1. Functional Test Coverage
Requirement coverage is always used to track test case design quality, but this traceability can’t get the coverage of acceptance criterion in code. After the test case execution, how many branches or lines of code are executed? How do you improve test cases or test data design with quantified indicators? Functional test execution is often black box testing.
In this paper, you will learn how to track the code coverage of a functional test, so that the test design and execution can be refined to reach an accurate, functional test goal.
2. Collect Code Coverage
Functional test code coverage can be accumulated during test sessions triggered from the interface and UI. A tester can get coverage of the target classes dynamically and check for missed scope anytime and then review the test case or test data to include more scenarios while removing redundant tests at the same time. Low code coverage can indicate that the test scope can’t reach a quality goal, so it can be considered a quantified indicator to evaluate quality.
The popular tools to get code coverage for an integration test are Emma, Jacoco, Sonar, Cobertura, dotCover(.NET) and so on. Jacoco is a java code coverage tool and will be used as our example, as it has many functions and is continuously upgraded. Jacoco instrument java classes in the server with java byte code and its workflow is shown in figure 2.
Figure 2 Workflow of On-the-fly mode
On-the-fly and offline mode can be used for instrumentation.
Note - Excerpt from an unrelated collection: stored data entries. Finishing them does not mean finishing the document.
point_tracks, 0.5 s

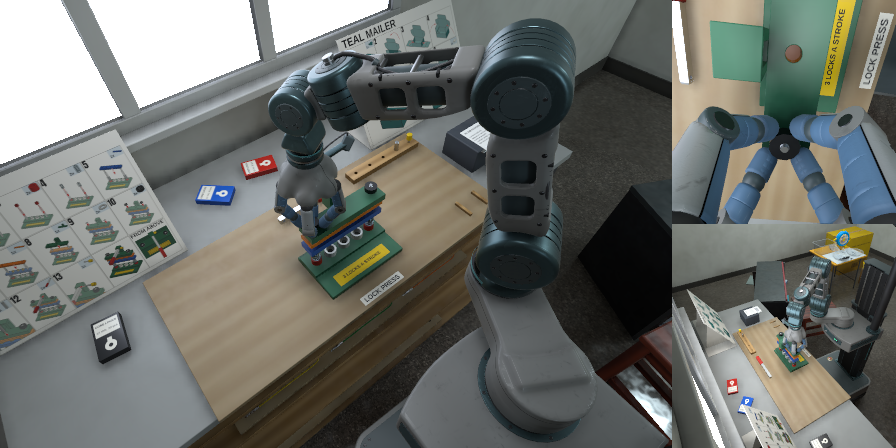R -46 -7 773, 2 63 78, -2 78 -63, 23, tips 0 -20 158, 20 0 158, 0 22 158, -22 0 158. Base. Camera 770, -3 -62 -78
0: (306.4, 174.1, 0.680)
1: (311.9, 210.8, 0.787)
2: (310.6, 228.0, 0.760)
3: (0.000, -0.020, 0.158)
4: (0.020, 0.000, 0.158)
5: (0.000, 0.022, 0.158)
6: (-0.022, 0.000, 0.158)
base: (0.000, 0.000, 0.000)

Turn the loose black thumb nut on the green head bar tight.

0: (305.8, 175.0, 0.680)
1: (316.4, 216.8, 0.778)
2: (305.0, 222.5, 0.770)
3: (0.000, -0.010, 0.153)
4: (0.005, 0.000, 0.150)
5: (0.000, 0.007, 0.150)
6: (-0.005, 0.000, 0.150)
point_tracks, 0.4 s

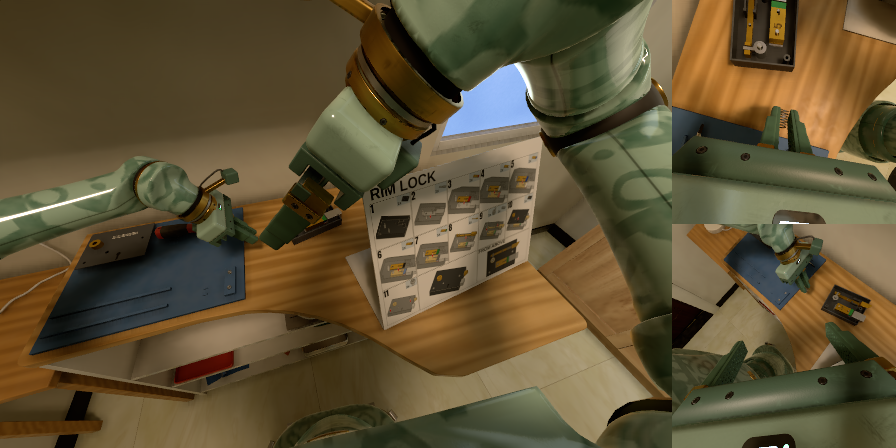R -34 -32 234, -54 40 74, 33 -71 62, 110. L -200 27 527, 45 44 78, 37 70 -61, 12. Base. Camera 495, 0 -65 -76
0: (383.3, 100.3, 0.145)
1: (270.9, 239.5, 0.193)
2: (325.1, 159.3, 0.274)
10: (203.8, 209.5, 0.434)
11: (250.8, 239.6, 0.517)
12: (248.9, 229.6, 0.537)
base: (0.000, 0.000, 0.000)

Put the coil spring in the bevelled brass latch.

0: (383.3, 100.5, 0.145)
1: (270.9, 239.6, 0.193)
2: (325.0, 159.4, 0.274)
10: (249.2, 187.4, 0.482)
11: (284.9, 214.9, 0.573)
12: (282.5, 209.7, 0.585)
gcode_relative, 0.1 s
On-the-fly mode is recommended because it is more convenient and there is no limitation to classpath configuration. On-the-fly can be used when the java agent is allowed to run in JVM. The java agent can be configured in catalina.bat as below. The Java agent can also be replaced by maven. Start agent, then code coverage is under listening and saved in the EXEC file.
JAVA_OPTS=”-javaagent:%CATALINA_HOME%/jacoco/lib/jacocoagent.jar=includes=*,output=tcpserver, address=10.2.1.122,port=8080
3. Code Coverage Analysis
An html report can be generated from the EXEC file by using the maven plug in jacoco-maven-plugin.
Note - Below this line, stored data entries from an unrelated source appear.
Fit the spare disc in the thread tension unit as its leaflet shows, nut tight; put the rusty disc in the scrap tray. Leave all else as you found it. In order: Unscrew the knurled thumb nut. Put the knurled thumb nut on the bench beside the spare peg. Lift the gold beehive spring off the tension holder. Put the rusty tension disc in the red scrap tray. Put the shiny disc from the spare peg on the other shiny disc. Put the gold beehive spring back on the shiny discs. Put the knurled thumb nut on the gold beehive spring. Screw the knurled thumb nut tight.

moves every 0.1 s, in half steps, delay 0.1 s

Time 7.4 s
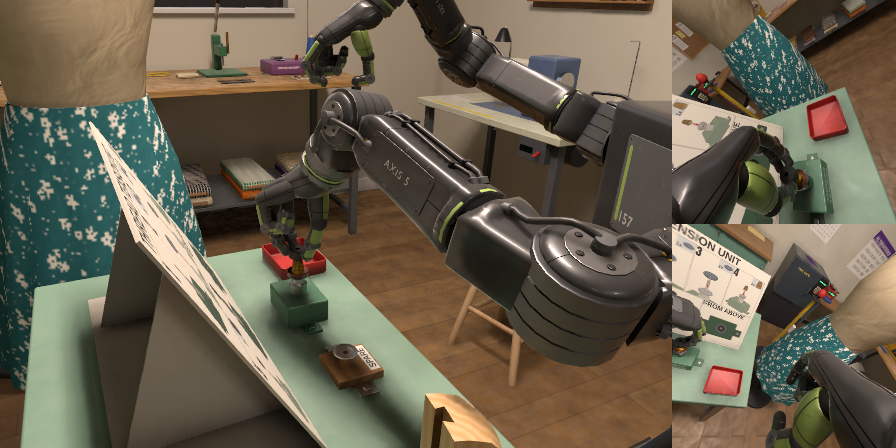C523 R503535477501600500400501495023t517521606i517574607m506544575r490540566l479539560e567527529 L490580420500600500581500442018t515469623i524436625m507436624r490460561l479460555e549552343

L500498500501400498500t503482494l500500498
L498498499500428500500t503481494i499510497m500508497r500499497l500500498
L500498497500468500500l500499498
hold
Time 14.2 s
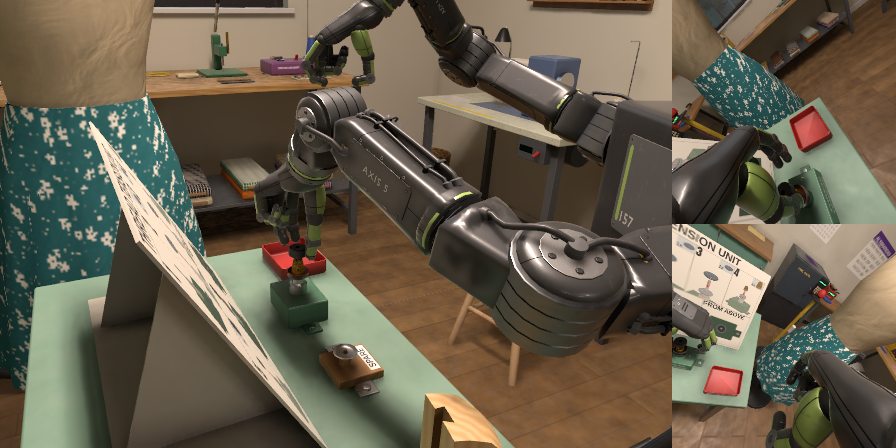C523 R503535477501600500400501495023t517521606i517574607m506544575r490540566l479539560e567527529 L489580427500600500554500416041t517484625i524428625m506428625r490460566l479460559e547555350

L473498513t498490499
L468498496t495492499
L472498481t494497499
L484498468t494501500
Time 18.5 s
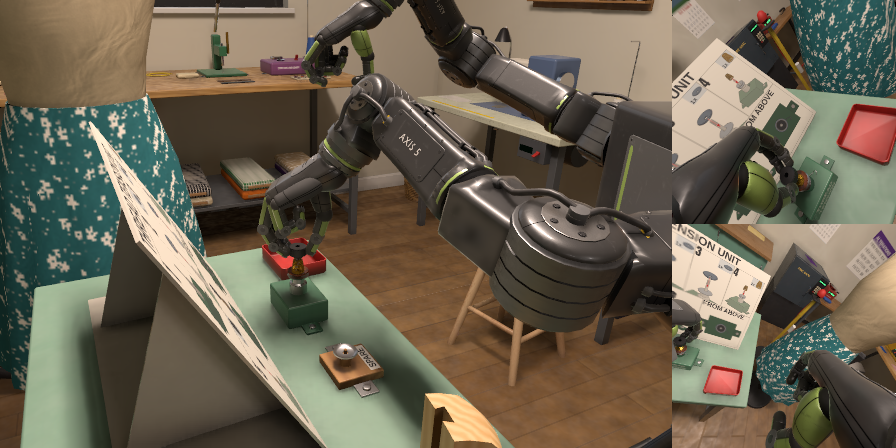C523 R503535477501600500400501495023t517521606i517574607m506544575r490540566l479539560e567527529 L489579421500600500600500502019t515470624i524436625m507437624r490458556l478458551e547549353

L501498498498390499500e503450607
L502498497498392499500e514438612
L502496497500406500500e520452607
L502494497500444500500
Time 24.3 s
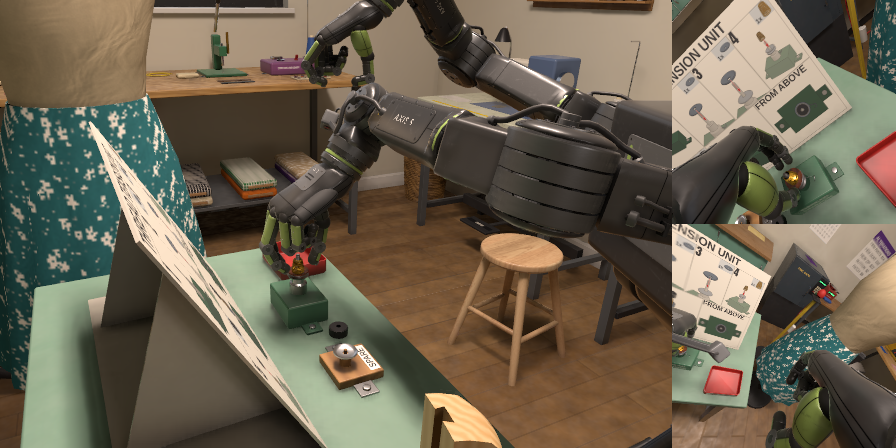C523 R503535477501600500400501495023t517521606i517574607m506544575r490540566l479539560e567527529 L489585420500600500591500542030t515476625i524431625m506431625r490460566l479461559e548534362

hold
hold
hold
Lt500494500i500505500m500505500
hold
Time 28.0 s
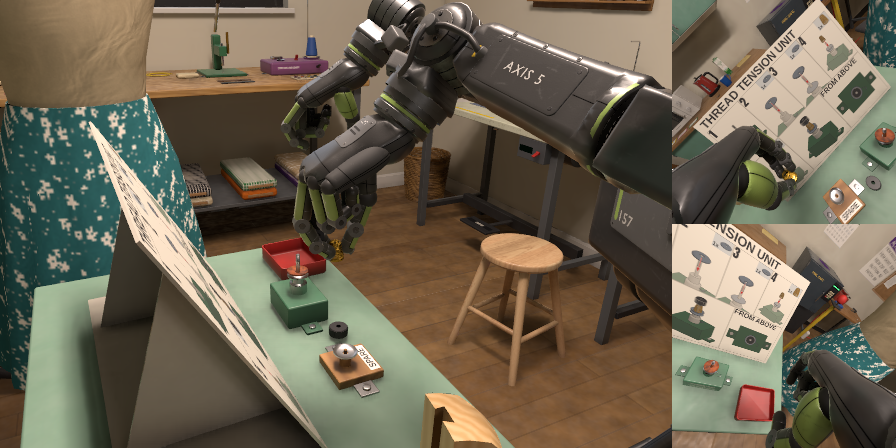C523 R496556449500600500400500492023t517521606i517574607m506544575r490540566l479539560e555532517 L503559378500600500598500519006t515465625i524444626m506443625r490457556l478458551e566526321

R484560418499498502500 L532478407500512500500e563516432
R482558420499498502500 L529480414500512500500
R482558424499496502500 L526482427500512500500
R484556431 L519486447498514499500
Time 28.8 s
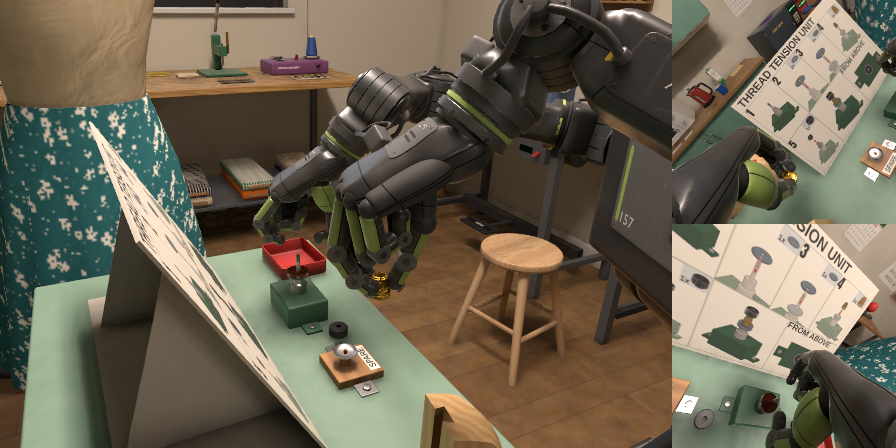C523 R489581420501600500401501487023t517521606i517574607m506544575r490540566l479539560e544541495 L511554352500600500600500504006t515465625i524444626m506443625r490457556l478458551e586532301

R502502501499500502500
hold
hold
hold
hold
Five indicators can be analyzed with the Jacoco report, including instructions (C0), branches (C1), lines, methods, types and cyclomatic complexity as shown below. Branches and complexity are the main indicators that the tester needs to pay attention to. Cyclomatic complexity refers to the minimum number of paths that can, in (linear) combination, generate all possible paths through a method. Missed complexity is also an indication to fully cover a module. Complexity often has lower coverage than other four indicators.
Although coverage counters are important, the tester needs to focus more on analyzing missed code with developers together. For instance, four test cases were created for a resume reader user story. The BaseSheetReader class contains key logics for realizing functions. The overall coverage of this class is show in figure 3. Check to make sure the coverage of every method, and the complexity and branch coverage of the method getSheetType is only 50% and 67% as in figure 4. Uncovered lines and branches are highlighted in red and yellow as in figure 5.
From the report, only 1/3 of total branches were covered during the functional test. The tester needs to compare the acceptance criteria of a user story, and update the test steps to cover different sheet type and process exception scenarios. The test steps and test data have to be followed exactly during execution, otherwise missed steps can still be tracked in the coverage report.
Figure 3 Overall Coverage of Class
Figure 4 Coverage of Methods
Figure 5 Code Analysis
Unit test coverage can also be calculated by Jacoco, and exec files can be merged for the unit test and functional test by jacoco-maven-plugin:merge. Then the tester can focus more on missed branches by all tests and treat them as a higher priority.
4. Conclusion
After implementing Jacoco in the project, the tester can locate uncovered logic accurately, and it is easier to track the quality of the test design and execution. The coverage of targeted packages improved from 16% to 67% so far. Some best practices can be summarized for reference:
1. Targeted classes files for report and application have to be generated from the same JVM.
2. Filter out package and classes if they should not be tracked.
3. Test coverage need to be tracked during the first round of execution.
4. Code analysis is more important than the overall coverage indicators.
5. Tester and developer need corporate to finish code analysis.
6. Traceability of acceptance criteria and code coverage need to be analyzed together.